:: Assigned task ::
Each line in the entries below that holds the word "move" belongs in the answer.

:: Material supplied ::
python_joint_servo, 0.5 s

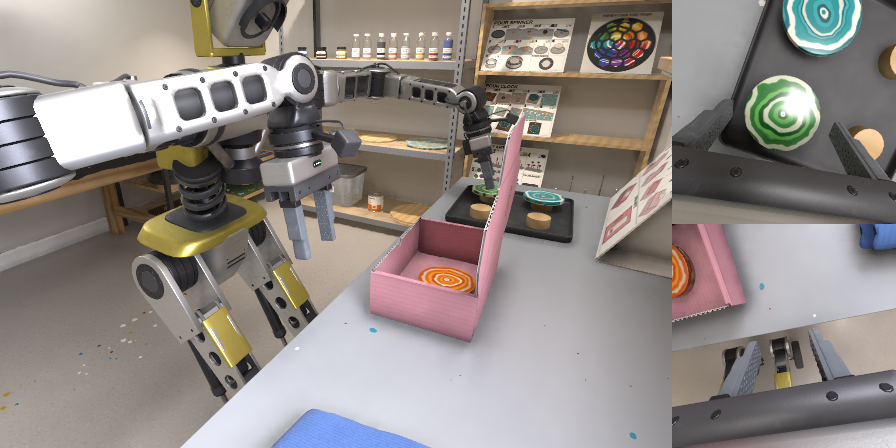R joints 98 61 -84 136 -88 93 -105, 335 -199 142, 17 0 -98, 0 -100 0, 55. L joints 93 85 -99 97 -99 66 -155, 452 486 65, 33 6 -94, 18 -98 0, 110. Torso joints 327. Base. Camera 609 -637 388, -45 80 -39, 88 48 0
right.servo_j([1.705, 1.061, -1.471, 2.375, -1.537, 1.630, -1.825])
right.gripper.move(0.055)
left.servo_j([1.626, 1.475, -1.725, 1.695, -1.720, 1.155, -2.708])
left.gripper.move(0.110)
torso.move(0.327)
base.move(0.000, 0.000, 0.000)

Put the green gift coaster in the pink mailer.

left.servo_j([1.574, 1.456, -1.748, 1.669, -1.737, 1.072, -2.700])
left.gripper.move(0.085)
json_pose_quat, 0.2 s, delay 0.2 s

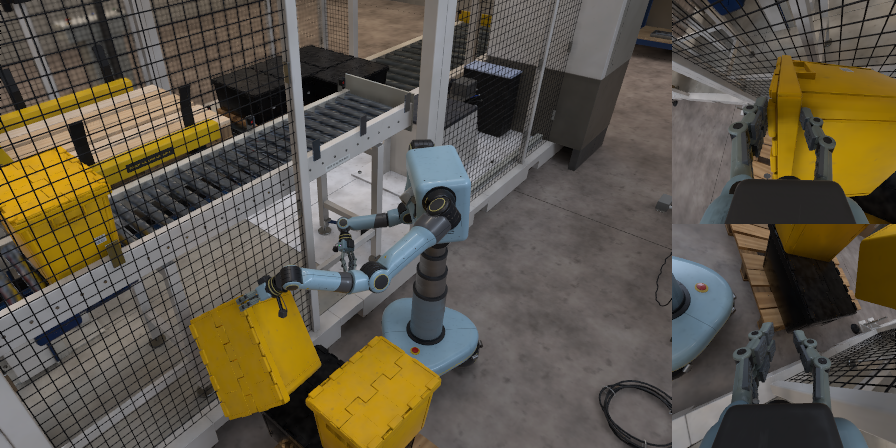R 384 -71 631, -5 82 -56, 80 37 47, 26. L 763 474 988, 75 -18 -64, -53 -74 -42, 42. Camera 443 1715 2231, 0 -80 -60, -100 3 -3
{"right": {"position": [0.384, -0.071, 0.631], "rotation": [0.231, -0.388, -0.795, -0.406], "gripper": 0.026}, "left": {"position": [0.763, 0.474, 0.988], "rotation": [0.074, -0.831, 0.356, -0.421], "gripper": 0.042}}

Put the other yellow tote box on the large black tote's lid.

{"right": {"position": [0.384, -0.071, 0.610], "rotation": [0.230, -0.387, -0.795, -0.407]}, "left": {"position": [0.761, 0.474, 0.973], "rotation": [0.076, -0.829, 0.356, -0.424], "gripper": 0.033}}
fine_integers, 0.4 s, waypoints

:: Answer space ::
right.gripper.move(0.055)
left.gripper.move(0.110)
torso.move(0.327)
base.move(0.000, 0.000, 0.000)
left.gripper.move(0.085)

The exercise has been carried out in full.